Özgür Mumcu
(Radikal, 28 Mayıs 2012)
Kusura bakmayın, cambaza bakmayız
Sayın Erdoğan’ın cuma günü gerçekleştirdiği, gündemi Uludere’den sezaryen ve kürtaja getirip oradan yine Uludere’ye bağladığı, bununla yetinmeyip milletimizi tarih sahnesinden silmek isteyenlere eriştiği fantastik performansını ilgiyle izlememek mümkün değildi.
Bir performans sanatçısının gıpta ile takip edeceği bir gösteri sergiledi. Alkışlamamak hem de gözyaşları içinde alkışlamamak sanata hakaret olacaktır.

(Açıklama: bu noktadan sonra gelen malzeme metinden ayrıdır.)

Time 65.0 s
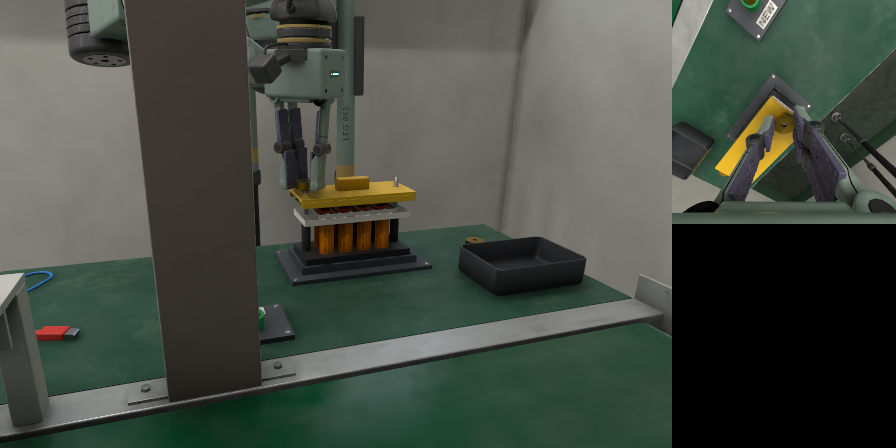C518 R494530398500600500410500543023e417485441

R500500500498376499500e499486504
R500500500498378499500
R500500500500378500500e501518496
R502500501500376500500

Bu performansı tam anlamıyla idrak edebilmek için metni Başbakanımızın partisinin internet sitesinden tekrar tekrar okudum.
Özellikle “Ben sezaryenle doğuma karşı olan bir Başbakanım. (...) Bunun bu ülke nüfusunun artmaması için atılan adımlar olduğunu biliyorum” bölümü çok çarpıcı. Ancak bir sanatçının müthiş öngörüsü, sezaryen ile nüfusun artmasının engellenmesi arasındaki bağlantıyı bulabilirdi. Sezaryen doğumlar sebebiyle nüfus artışının nasıl engellendiğini anlamak ise hepimize verilmiş bir ödev.

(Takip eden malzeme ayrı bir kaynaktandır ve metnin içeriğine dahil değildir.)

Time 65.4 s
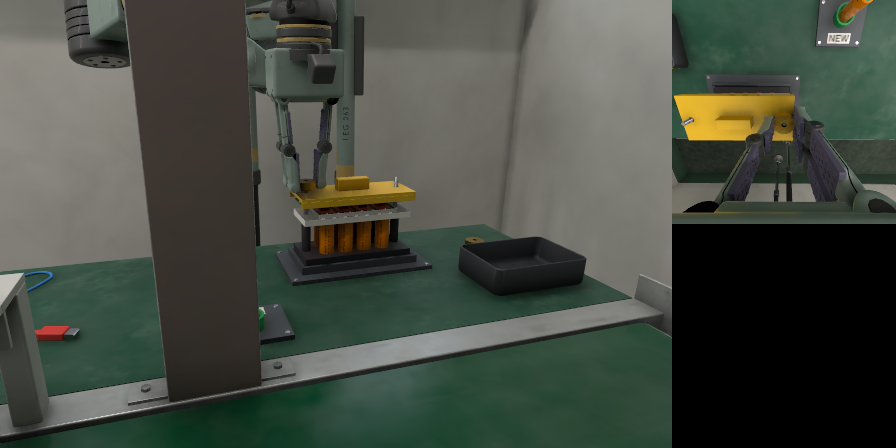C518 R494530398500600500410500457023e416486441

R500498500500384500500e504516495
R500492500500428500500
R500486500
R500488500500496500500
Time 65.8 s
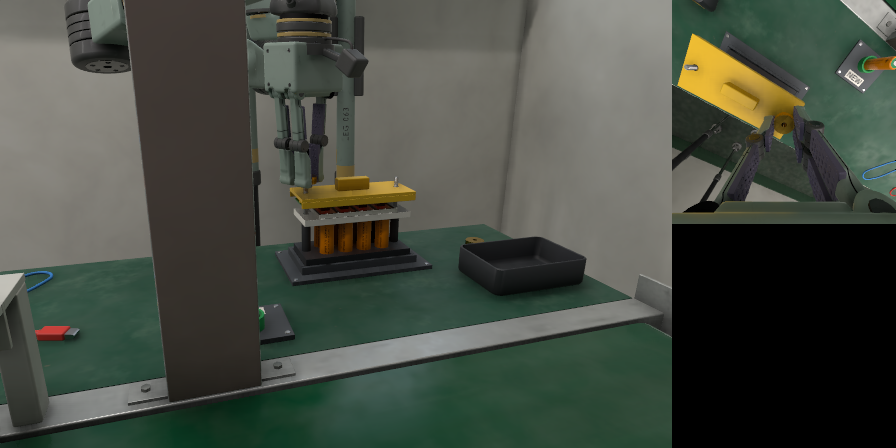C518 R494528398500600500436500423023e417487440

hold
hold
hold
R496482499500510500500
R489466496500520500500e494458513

Şu sıralar Başbakanımızla tek yarışabilecek siyasetçi ABD Indiana Senatörü Bob Morris. Morris geçen şubat ayında yaptığı bir açıklamada kız izcilerin eşcinselliği ve kürtajı savunduğunu ileri sürerek izci kızların, aile planlaması derneğinin taktiksel uzantısı olan radikal bir örgüt olduklarını söylemişti.

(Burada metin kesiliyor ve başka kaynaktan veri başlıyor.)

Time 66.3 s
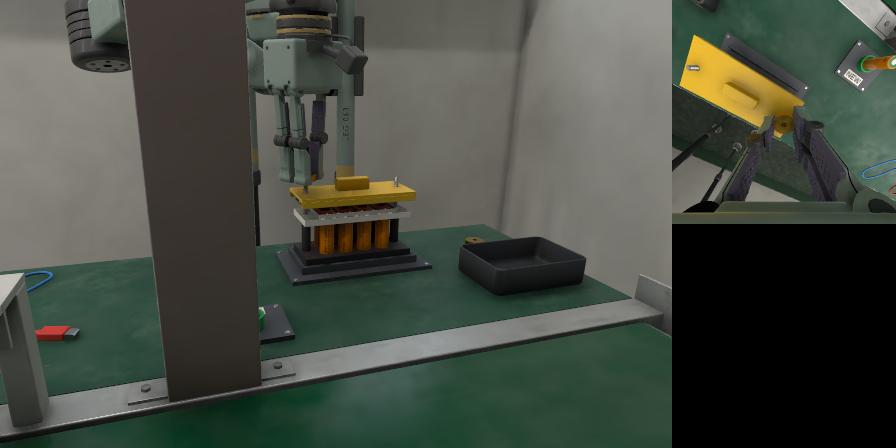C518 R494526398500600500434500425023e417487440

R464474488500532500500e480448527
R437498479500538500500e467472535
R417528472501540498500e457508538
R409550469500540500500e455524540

Ancak Morris, her kürtaj bir 11 Eylül’dür demeyi akıl edememişti. Başbakanımızın ısrarla söylediği gibi ‘muasır medeniyetler seviyesi’ni aşmak böyle böyle gerçekleşiyor. Cuma günü Sayın Erdoğan, ABD’li senatör Bob Morris’in seviyesini aşıverdi.
Öğrendik ki bu ülkenin Başbakanı kürtaj ve sezaryenin ‘bu milleti dünya sahnesinden silmek için sinsice bir plan olduğunu’ biliyormuş. İnsan merak ediyor. Başbakan bu istihbaratı nereden aldı? İstihbarat yerli miydi, yabancı mıydı? Bu istihbarata dayanarak ne yapmayı planlıyor?
Neyse, zırva tevil götürmediği gibi, zırvanın seviyesine göre ironi de götürmeyebiliyor.
Cambaza bak cambaza taktiğinin en başarısız örneklerinden birini izliyoruz. “Uludere’de sorumlular bulunsun” talebine “Bence kürtaj cinayettir” diye cevap veren bir başbakan zor bulunacak bir fenomendir.
Cambaza bakmalı, tuzağına düşmemeli
Açıklamaların tuhaflığı içinden tek anlayabildiğimiz Erdoğan’ın da Uludere’de olanları cinayet olarak değerlendirdiği.
Bir cinayet varsa sorumluları bulunur. İstihbaratı toplayan mı, veren mi, analiz eden mi, yeterince incelemeyen mi, araştırmayan mı kimse bunlar bulunur. Sonra hata mı, ihmal mi, kasıt mı olduğuna bakılır. Bu sorumlular yargılanır. Sonrası, öncesi hikâyedir. Tazminat zaten ölenlerin yakınlarının hakkıdır. Özür dileyip dilememek hükümetinizin karakterine kalmış.
Beş aydır iktidarınız olayı aydınlatacak bir faaliyet göstermedi Sayın Başbakan. Sizin sorumluluğunuz ve yetkinizdeki insanlar, başbakanlığını yaptığınız ülkenin vatandaşlarını bombaladı. Hatayla ya da kasıtla. Siz bunu sindirseniz de bunu sindiremeyecek çok insan var.
Bu işin çözülmesini engellemeyin. Ondan sonra Bob Morris’le komplo teorisi yarıştırmaya kal-dığınız yerden devam edersiniz. Biz de izleriz, malum tiyatrolar kapatılıyor, seyirlik bir şeyler lazım.